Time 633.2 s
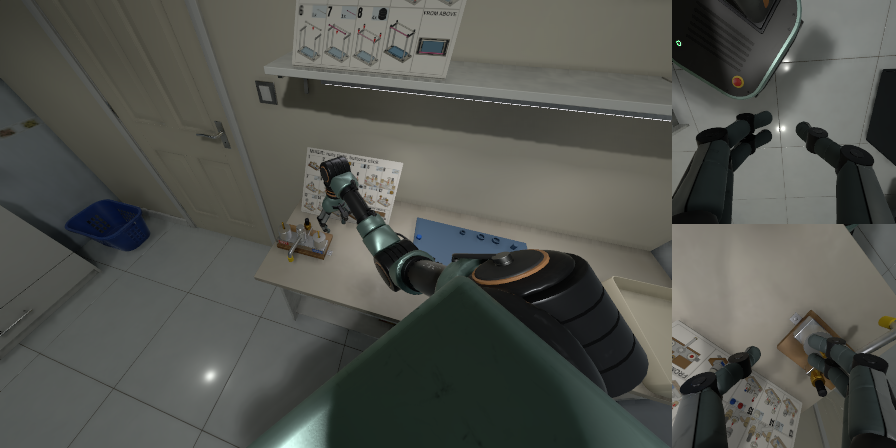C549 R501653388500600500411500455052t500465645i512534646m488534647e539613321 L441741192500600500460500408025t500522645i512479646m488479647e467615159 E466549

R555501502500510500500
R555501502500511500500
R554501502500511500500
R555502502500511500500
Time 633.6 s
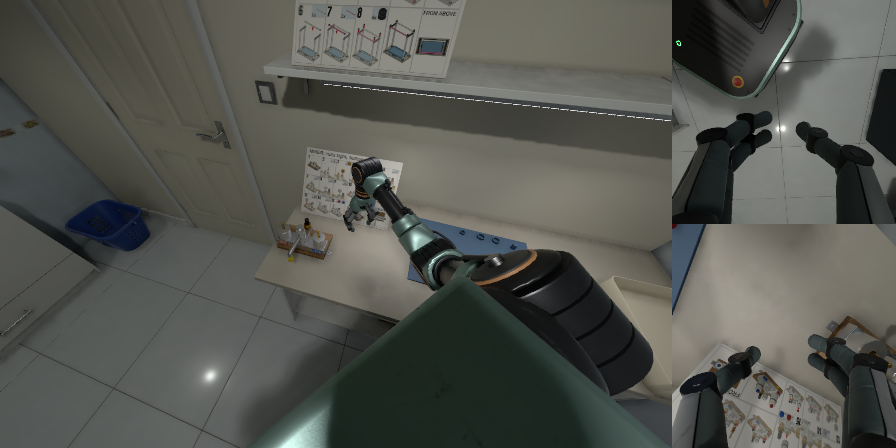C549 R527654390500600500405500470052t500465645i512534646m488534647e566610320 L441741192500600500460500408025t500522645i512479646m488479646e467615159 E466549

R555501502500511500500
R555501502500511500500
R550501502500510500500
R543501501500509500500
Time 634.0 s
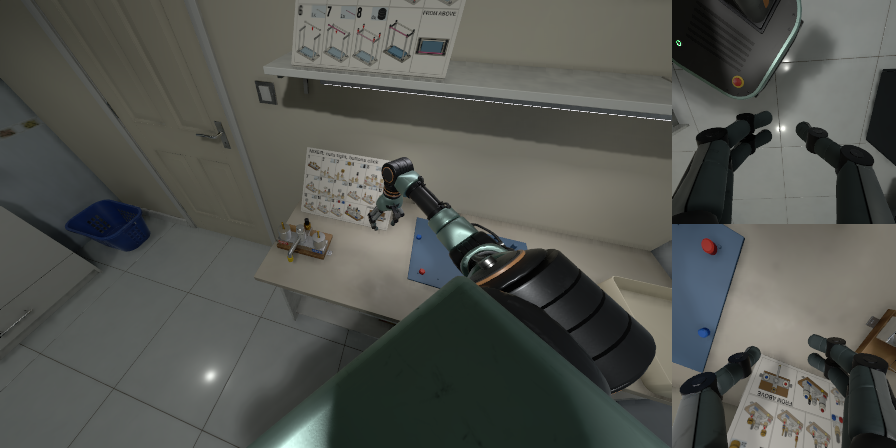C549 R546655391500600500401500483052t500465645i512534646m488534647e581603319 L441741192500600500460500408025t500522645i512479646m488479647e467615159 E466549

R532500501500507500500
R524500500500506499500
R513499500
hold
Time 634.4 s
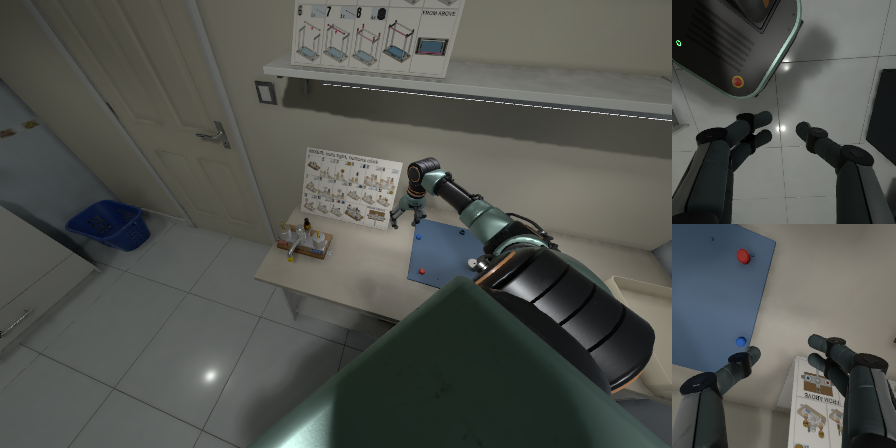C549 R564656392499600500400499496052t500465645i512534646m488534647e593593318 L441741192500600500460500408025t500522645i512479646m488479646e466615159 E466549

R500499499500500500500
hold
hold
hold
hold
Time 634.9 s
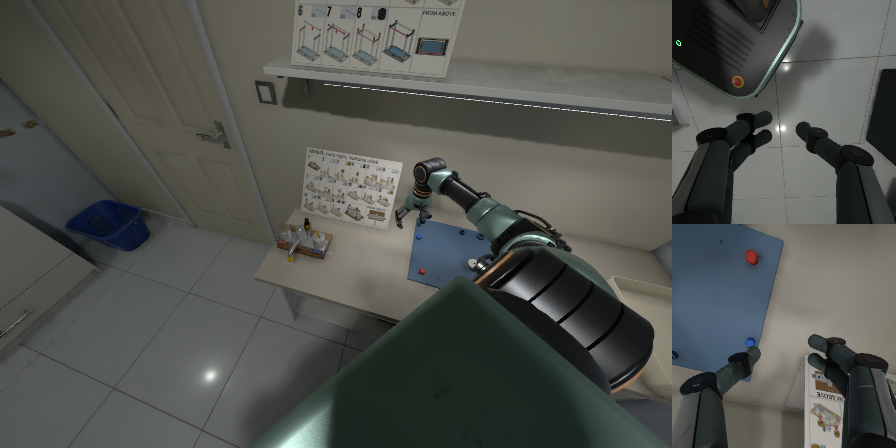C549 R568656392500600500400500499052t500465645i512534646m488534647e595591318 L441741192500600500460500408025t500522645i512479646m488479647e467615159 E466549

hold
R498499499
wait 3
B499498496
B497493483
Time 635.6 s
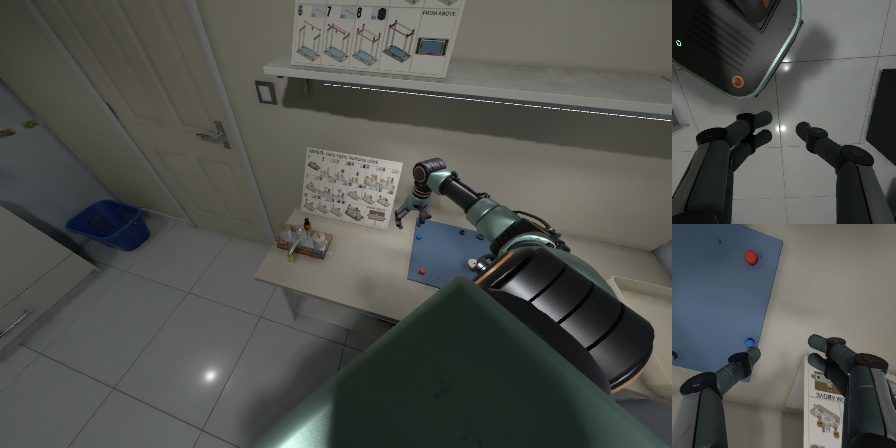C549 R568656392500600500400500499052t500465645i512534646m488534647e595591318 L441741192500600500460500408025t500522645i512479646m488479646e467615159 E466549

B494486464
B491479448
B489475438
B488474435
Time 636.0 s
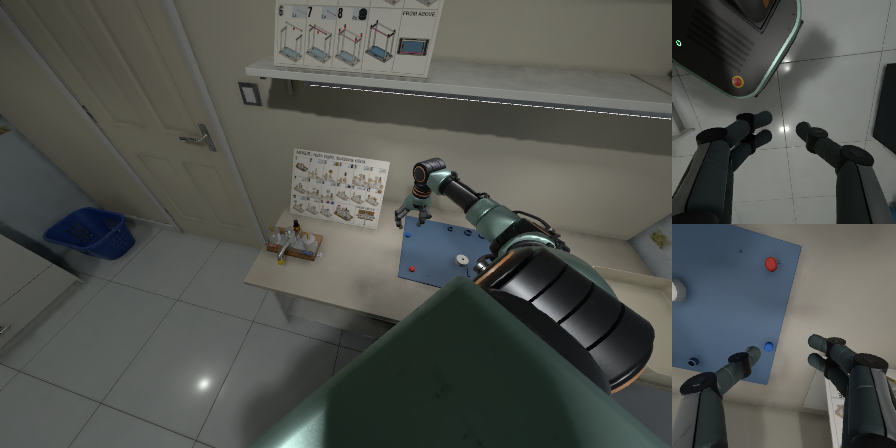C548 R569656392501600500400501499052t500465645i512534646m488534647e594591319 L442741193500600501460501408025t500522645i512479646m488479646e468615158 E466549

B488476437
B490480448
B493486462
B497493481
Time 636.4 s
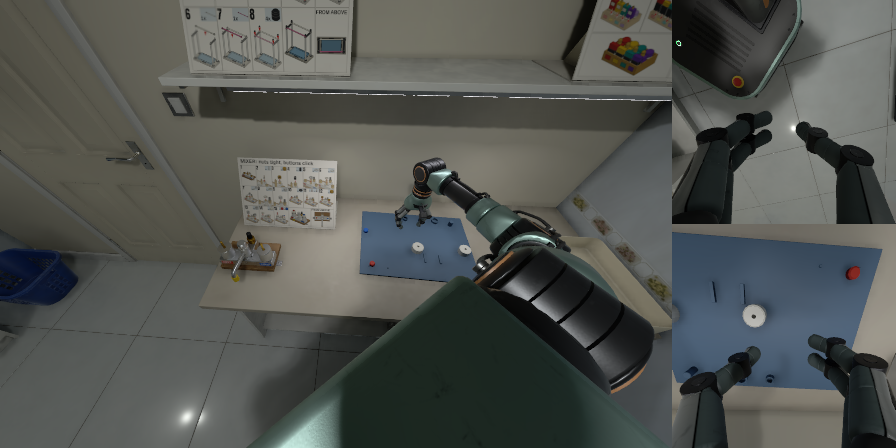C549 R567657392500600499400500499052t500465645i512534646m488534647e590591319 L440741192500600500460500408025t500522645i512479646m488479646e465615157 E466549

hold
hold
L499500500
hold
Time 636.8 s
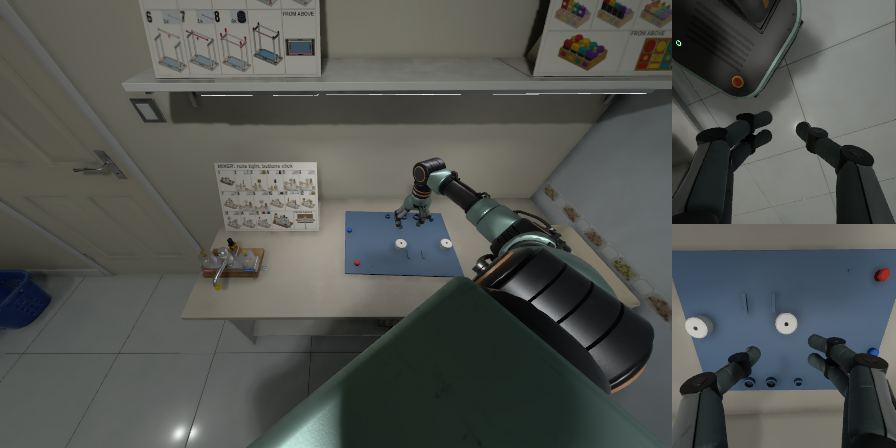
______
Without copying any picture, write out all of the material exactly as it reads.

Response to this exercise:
Time 633.2 s
C549 R501653388500600500411500455052t500465645i512534646m488534647e539613321 L441741192500600500460500408025t500522645i512479646m488479647e467615159 E466549

R555501502500510500500
R555501502500511500500
R554501502500511500500
R555502502500511500500
Time 633.6 s
C549 R527654390500600500405500470052t500465645i512534646m488534647e566610320 L441741192500600500460500408025t500522645i512479646m488479646e467615159 E466549

R555501502500511500500
R555501502500511500500
R550501502500510500500
R543501501500509500500
Time 634.0 s
C549 R546655391500600500401500483052t500465645i512534646m488534647e581603319 L441741192500600500460500408025t500522645i512479646m488479647e467615159 E466549

R532500501500507500500
R524500500500506499500
R513499500
hold
Time 634.4 s
C549 R564656392499600500400499496052t500465645i512534646m488534647e593593318 L441741192500600500460500408025t500522645i512479646m488479646e466615159 E466549

R500499499500500500500
hold
hold
hold
hold
Time 634.9 s
C549 R568656392500600500400500499052t500465645i512534646m488534647e595591318 L441741192500600500460500408025t500522645i512479646m488479647e467615159 E466549

hold
R498499499
wait 3
B499498496
B497493483
Time 635.6 s
C549 R568656392500600500400500499052t500465645i512534646m488534647e595591318 L441741192500600500460500408025t500522645i512479646m488479646e467615159 E466549

B494486464
B491479448
B489475438
B488474435
Time 636.0 s
C548 R569656392501600500400501499052t500465645i512534646m488534647e594591319 L442741193500600501460501408025t500522645i512479646m488479646e468615158 E466549

B488476437
B490480448
B493486462
B497493481
Time 636.4 s
C549 R567657392500600499400500499052t500465645i512534646m488534647e590591319 L440741192500600500460500408025t500522645i512479646m488479646e465615157 E466549

hold
hold
L499500500
hold
Time 636.8 s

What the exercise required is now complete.